Nel contesto qui esposto si capisce quindi come il substrato culturale sia quello maschilista o più precisamente di ordine patriarcale, visto come orgine di eterosessismo, genderismo e sessismo. Genderismo inteso come la convinzione per cui se i sessi sono due anche i generi sessuali si devono conformare al sesso di appartenenza. Non meraviglia quindi il clima ancora prevalentemente transfobico della società attuale, che si ripercuote in ogni aspetto della vita delle persone trans. La discriminazione è sia sistemica che personale. Quella sistemica consiste ad esempio anche in requisiti rigidi per ottenere una identificazione legale corrispondente alla propria identità di genere, trattamenti differenziati (ospedali, carceri, bagni pubblici), organizzazioni che accettano solo persone con documenti rettificati, far passare sotto silenzio la violenza sessuale o gli omicidi delle persone trans. Quella personale ad esempio può consistere nel rifiutare un posto di lavoro o un appartamento in affitto.
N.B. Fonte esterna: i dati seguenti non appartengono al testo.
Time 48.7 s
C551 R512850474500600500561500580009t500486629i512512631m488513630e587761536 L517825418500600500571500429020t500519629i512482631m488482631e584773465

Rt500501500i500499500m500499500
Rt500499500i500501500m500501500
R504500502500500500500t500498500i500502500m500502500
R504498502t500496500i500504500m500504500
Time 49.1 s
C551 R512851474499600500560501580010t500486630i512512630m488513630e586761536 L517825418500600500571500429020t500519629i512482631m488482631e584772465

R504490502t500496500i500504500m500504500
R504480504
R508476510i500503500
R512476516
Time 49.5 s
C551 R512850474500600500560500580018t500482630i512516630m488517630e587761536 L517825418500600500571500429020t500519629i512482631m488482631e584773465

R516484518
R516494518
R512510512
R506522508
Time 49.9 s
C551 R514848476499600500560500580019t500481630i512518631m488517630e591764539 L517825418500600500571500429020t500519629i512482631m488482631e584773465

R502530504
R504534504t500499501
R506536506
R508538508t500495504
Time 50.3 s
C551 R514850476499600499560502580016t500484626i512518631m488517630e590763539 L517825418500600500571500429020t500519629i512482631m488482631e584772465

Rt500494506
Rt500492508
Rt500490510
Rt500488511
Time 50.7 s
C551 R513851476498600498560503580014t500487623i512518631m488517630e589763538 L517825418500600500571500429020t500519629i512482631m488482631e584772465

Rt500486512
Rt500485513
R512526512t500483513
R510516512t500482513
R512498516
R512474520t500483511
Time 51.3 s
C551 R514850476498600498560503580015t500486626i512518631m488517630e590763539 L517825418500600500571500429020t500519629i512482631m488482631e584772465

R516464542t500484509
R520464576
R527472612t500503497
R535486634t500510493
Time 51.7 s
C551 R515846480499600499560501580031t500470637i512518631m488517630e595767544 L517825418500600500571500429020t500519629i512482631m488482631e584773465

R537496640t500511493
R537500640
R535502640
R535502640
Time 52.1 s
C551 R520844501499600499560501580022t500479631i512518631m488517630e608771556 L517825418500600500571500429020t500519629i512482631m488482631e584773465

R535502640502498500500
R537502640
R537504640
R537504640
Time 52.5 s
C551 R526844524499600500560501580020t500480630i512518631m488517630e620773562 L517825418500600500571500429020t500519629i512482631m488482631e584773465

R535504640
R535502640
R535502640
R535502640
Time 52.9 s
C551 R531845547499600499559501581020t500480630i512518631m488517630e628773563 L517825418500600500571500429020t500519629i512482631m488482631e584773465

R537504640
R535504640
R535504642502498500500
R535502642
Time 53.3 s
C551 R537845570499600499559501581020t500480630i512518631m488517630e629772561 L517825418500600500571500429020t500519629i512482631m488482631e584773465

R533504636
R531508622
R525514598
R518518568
Particolarmente sentita nel testo mi pare la questione del lavoro, magistralmente esposta in alcune pagine che definirei davvero di portata universale. Lo sfruttamento lavorativo viene definito come il processo di trasferimento degli effetti del lavoro di un dato gruppo sociale in modo da avvantaggiarne un altro. Praticamente sono le regole sociali, gli effettivi rapporti di potere e una subalternità sociale a definire la natura del lavoro, chi lo svolge per chi. Non a caso viene preso come esempio la popolazione di colore e il lavoro di servizio. Ovunque vi è razzismo l’assunto è che il gruppo oppresso dovrebbe servire il gruppo privilegiato e fatto è che molti bianchi hanno servitori domestici di etnie discriminate. Nelle società occidentali i lavori di servizio sono destinati a persone migranti. Dal punto di vista del genere abbiamo il patriarcato pubblico, quello che riserva alle donne ad esempio lavori di accudimento fisico o prestazioni sessuali o anche di sostegno psicologico. Nel testo Monica scrive: “non è stato difficile per le attiviste transgender identificare come sfruttamento la pratica di riservare loro come unica fonte possibile di sostentamento la prostituzione”, da cui l’associazione culturale transessualità/prostituzione radicata ovunque. Aggiungo io, tutto questo proprio per la mancanza di effettive possibilità di scelta, come avviene oggi anche per le donne migranti, anche quando non abbiano una pistola puntata alla testa. Questo certo ora non per aprire un infinito dibattito sulle opzioni legislative a disposizione, non è la sede, ma solo per chiarire la cornice economica e sociale di riferimento.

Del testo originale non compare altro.